The engine started with a quiet hum. The SUV backed slowly down the gravel drive, then turned toward the highway, moving at the same deliberate pace it had arrived with.
I stood in the yard and watched it go, not moving until it had disappeared around the bend in the road. Only when it was out of sight did I turn back toward the farmhouse, where Jasper was visible at the kitchen window—one hand pressed to the glass, eyes on the retreating vehicle, face set in lines I couldn’t quite read from this distance.
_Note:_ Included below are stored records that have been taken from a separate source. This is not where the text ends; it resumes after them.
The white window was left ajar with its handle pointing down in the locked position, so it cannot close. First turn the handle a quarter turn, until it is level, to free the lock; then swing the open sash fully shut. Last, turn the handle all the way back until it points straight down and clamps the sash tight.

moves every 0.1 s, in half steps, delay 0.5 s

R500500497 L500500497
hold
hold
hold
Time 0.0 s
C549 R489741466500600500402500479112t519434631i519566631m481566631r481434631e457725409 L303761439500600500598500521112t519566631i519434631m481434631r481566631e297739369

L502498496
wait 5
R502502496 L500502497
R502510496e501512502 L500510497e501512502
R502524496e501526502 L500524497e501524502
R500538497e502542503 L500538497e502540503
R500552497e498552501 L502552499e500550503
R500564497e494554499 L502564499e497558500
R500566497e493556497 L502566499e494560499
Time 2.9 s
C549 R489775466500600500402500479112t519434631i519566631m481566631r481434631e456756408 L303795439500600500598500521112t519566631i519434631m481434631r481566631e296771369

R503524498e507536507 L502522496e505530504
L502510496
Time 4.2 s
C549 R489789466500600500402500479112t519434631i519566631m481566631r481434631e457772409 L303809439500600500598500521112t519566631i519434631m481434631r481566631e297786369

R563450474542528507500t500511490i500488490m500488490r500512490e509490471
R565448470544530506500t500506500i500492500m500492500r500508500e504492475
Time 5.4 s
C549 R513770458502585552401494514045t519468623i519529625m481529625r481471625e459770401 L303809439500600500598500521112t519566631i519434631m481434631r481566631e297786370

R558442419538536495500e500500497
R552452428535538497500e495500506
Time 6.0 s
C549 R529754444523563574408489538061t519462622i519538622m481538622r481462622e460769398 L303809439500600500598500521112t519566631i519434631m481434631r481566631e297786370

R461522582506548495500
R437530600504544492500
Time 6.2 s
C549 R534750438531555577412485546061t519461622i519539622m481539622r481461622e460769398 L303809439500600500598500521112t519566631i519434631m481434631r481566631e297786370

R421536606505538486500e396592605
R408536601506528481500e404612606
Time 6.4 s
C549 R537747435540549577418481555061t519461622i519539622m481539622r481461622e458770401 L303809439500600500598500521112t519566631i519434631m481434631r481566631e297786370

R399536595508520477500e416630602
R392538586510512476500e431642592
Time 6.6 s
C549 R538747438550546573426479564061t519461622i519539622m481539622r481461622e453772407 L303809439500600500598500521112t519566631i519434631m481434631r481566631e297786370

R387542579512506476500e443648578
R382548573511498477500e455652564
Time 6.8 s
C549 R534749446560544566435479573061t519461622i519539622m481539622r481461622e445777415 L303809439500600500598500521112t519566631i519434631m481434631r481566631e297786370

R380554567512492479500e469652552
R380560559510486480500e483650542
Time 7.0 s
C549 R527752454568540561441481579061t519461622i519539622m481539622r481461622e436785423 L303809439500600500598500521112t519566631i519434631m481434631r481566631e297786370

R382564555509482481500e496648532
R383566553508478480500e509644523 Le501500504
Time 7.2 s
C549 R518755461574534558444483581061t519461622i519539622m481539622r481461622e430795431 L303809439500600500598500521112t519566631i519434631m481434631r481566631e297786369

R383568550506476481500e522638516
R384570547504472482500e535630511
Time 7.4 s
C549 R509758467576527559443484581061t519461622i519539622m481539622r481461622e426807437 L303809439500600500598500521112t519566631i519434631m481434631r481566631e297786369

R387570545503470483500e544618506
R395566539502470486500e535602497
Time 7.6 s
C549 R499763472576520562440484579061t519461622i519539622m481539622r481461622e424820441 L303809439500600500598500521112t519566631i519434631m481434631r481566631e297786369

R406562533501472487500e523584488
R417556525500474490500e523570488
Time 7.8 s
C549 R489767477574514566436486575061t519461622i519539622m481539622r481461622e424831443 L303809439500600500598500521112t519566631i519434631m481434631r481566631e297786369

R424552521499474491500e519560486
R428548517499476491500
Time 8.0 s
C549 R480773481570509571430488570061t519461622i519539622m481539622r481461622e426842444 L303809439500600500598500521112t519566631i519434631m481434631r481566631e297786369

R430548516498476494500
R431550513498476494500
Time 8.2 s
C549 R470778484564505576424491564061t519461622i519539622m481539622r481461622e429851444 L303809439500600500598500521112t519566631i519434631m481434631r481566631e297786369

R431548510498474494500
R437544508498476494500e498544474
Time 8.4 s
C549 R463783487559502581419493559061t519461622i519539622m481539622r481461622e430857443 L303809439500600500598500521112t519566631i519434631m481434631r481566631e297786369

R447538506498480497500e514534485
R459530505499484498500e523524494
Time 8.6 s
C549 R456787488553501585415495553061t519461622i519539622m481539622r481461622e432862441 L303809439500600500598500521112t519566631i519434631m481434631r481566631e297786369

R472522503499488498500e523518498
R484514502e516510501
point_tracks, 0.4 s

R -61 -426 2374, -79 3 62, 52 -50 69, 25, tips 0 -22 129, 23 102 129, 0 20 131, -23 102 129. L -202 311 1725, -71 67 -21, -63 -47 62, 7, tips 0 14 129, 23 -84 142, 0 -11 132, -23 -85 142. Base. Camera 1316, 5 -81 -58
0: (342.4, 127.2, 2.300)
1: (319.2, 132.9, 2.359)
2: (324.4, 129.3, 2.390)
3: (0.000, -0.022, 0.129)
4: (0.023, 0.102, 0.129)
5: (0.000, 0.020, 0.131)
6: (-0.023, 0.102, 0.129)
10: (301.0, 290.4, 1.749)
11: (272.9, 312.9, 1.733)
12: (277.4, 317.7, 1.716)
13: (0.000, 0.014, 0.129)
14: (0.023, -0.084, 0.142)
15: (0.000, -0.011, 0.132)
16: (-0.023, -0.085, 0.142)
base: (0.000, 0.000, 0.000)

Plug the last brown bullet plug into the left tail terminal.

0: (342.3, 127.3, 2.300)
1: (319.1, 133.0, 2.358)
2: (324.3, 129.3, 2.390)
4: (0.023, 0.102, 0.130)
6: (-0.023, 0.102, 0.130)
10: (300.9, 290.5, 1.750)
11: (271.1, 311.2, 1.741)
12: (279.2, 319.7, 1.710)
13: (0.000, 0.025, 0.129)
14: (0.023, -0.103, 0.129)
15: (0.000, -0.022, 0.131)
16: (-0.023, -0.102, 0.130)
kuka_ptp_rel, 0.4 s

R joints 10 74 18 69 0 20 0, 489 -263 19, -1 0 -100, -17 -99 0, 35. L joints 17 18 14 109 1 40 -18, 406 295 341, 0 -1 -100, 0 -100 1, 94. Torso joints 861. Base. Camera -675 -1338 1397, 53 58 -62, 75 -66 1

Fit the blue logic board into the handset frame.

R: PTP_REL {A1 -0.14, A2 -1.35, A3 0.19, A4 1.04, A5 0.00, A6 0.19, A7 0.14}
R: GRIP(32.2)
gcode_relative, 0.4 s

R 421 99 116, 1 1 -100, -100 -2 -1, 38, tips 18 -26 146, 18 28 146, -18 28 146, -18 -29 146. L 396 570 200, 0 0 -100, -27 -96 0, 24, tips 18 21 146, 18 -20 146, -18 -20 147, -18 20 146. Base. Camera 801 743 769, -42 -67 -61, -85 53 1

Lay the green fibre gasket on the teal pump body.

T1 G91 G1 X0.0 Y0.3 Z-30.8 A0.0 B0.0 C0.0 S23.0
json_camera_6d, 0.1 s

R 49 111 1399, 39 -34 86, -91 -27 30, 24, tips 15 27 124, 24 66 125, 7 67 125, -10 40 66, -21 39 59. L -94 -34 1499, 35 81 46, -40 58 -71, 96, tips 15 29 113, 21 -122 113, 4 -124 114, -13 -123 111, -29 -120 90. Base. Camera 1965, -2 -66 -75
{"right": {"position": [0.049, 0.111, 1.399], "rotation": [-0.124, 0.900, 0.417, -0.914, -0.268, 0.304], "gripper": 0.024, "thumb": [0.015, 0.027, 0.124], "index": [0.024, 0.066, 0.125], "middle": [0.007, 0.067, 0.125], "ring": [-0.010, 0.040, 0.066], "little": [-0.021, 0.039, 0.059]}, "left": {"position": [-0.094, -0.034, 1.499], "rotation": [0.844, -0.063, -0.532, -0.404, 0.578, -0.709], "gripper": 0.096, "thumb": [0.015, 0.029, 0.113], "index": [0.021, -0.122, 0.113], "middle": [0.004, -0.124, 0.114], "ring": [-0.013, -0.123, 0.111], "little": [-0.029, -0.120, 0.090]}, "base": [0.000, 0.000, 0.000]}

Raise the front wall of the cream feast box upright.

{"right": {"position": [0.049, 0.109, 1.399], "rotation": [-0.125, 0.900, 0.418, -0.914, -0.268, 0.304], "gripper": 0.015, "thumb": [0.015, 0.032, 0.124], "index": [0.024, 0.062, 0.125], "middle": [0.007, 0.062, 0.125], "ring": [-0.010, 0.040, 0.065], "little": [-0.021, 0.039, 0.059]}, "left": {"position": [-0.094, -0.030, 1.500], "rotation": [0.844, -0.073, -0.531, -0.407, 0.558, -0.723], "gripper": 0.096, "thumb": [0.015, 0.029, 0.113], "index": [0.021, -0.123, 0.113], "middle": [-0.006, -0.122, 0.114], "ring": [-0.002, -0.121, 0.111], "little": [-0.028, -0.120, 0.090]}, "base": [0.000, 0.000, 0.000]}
Whatever came next—whatever Gerald brought with him when he returned—we would face it together. Not as a problem to be solved or a situation to be managed, but as people who had chosen each other, who had built something worth protecting.
Chapter Nine
~ Jasper ~
The porch steps felt solid beneath my feet—real in a way I hadn’t expected—as I settled into the space Decker had cleared for me next to him.
Dinner had been quiet, everyone careful around the edges, nobody wanting to be the one to mention the black SUV that had backed down the driveway four hours earlier or the man who’d stepped out of it with the certainty of someone who believed I belonged to him.
But we were here now, the six of us scattered across the porch in the cooling evening, Rawley leaning against the railing with his back to the yard, Burke sprawled in one of the chairs with his boots up on the porch rail, Macon occupying a corner with his arms crossed, Jojo curled against Rawley’s side with his hand on Rawley’s chest, and Decker close enough that our shoulders nearly touched.
No one had said we were meeting. No one had used the word “planning.” We’d just all ended up here as the dishes dried in the rack, the gravity of the day pulling us into the same physical space.
“So,” Rawley said, the single syllable landing with enough weight to make it clear what we were doing. “Gerald Hughs. What are we looking at?”
I followed the first few exchanges—Burke explaining how he’d checked the property’s security cameras, Rawley asking about the road from town, Macon outlining sight lines and approaches—but then they slipped into shorthand I didn’t have the key for.
“Jensen would’ve picked up the car at the airport,” Burke said, gesturing with his beer bottle. “Which means the usual channels are running.”
“Which means we’ve got twelve hours, maybe less,” Rawley said. “If they’re bringing in the Calhoun crew again—“
“Not Calhoun,” Macon cut in. “They’re still in Yemen.”
I looked from face to face, trying to track who was who and what they were talking about. Rawley was nodding, Macon had gone quiet again, Burke was making a face like he’d just tasted something sour.
“The Mossad boys, then,” Rawley said. “Which means we need eyes on the east fence line and—“
“No,” Decker cut in. “Not Mossad. They’re too careful about jurisdiction for something like this.”
The conversation kept moving—names without context, references that landed with a grunt or a nod from the others and nothing from me. I sat with my hands loose in my lap, trying not to look like I was completely lost, which I was.
Then Burke snorted and said, “I know who to call,” and everything changed.
Rawley rolled his eyes hard enough to be visible in the low light, Macon produced a single low grunt, and Decker just shook his head once. I looked at each of them in turn and had no idea what just happened.
I leaned into Decker’s shoulder, keeping my voice low. “What’s he talking about?”
Decker didn’t soften it or try to make it sound less alarming than it was. “He wants to call in the Grim Reaper.”
I stared at him. That did not help.
“The Grim Reaper?” I repeated, the words coming out with more breath than voice. “That’s an actual person?”
Burke leaned forward in his chair, elbows on his knees, the kind of grin spreading across his face that made something in my stomach drop. “My brother,” he said, the statement landing with a heavy weight. “And he is exactly what we need.”
“No,” Rawley said, the single syllable carrying enough force to cut through Burke’s enthusiasm. “We haven’t hit scorched earth yet. There are steps between ‘problem’ and ‘nuclear option.’”
Burke shrugged, the movement carrying a confidence I couldn’t quite parse. “It could be fun,” he said, the casual statement landing like a brick.
I sat very still, trying to follow the conversation that was happening above my head.
Rawley went quiet for a moment, jaw working. Something passed between him and Burke—some communication that didn’t require words—and then Rawley was nodding, the movement tight but definitive.
“But if bodies start dropping,” he said, looking directly at Burke, “you’re the one burying them. Understood?”